You can use order() function for sorting data.frames.

# sort by int_col
order(df$char_col)
order(df$int_col)
df[order(df$char_col),]

A data.frame: 5 × 4
	int_col	char_col	log_col	double_col
	<dbl>	<fct>	<lgl>	<dbl>
row_2	5	a	TRUE	1.000000
row_3	3	a	TRUE	0.500000
row_1	1	b	TRUE	2.100000
row_4	4	d	FALSE	3.141593
row_5	2	e	TRUE	12.700000

Use - minus to sort descending

# sort by double_col
# rev
df[rev(order(df$int_col)), ]

A data.frame: 5 × 4
	int_col	char_col	log_col	double_col
	<dbl>	<fct>	<lgl>	<dbl>
row_2	5	a	TRUE	1.000000
row_4	4	d	FALSE	3.141593
row_3	3	a	TRUE	0.500000
row_5	2	e	TRUE	12.700000
row_1	1	b	TRUE	2.100000

You can also sor by multiple columns with order(column1, column2) or order(column1, -column2).

17.5.1 Manipulating `data.frames`

typeconvert
ifelse
createnew columns (calculate age) ?lubridate
missing remove
missing replace
edit with dataeditR

17.5.2 Tasks

17.5.3 Task 1

Write a code evaluates $y = x^2 + e, where x is a random number in range [0; 1].

Print calculation result as data.frame with columns X, E, Y.

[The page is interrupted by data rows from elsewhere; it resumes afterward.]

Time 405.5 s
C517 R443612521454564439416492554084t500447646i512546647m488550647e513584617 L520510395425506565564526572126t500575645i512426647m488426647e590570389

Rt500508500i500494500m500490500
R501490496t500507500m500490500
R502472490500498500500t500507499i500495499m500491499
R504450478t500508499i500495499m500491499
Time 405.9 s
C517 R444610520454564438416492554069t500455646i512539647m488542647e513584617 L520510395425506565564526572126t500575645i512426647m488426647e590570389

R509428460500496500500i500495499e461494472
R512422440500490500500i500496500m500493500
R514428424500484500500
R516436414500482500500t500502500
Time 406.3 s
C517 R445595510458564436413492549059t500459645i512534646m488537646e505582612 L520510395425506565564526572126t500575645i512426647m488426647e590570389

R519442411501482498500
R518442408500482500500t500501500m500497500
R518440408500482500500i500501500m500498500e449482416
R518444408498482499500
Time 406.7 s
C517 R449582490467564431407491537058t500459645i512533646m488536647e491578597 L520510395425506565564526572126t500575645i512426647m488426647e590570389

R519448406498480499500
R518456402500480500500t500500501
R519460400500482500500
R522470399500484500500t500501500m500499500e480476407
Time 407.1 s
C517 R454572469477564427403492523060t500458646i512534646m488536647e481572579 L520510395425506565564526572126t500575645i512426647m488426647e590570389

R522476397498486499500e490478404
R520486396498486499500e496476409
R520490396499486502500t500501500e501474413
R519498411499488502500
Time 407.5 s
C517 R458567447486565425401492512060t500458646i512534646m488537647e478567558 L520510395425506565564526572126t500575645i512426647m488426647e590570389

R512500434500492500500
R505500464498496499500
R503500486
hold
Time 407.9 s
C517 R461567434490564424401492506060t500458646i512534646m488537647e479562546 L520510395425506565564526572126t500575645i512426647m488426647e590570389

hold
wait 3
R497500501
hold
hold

Use plot() funtion to visualize X vs Y as line chart (type = l or b).

Solution

# initiate data.frame
df <- data.frame(X = 1:10,
                 E = sample(5, 10, replace = T),
                 Y = NA)
head(df)

A data.frame: 6 × 3
	X	E	Y
	<int>	<int>	<lgl>
1	1	4	NA
2	2	1	NA
3	3	2	NA
4	4	3	NA
5	5	2	NA
6	6	2	NA

df$Y <- with(df, X^2 + E)
head(df)

A data.frame: 6 × 3
	X	E	Y
	<int>	<int>	<dbl>
1	1	4	5
2	2	1	5
3	3	2	11
4	4	3	19
5	5	2	27
6	6	2	38

plot(df$X, df$Y, type="l", col = "blue")

17.5.4 Task 2

Install package and load package ISLR
Save dataset Credit into variable credit_data.
Check dataset structure with str() function.
Convert Student status “yes/no” to 1/0
Order dataset by Rating descending
Filter only Age > 50 with Rating > 400, how many records do you get?
Evaluate average Income for Married = YES Married = NO with Age in range [20,30]

7.1 Make the same for Age [30;40] Any conclusion?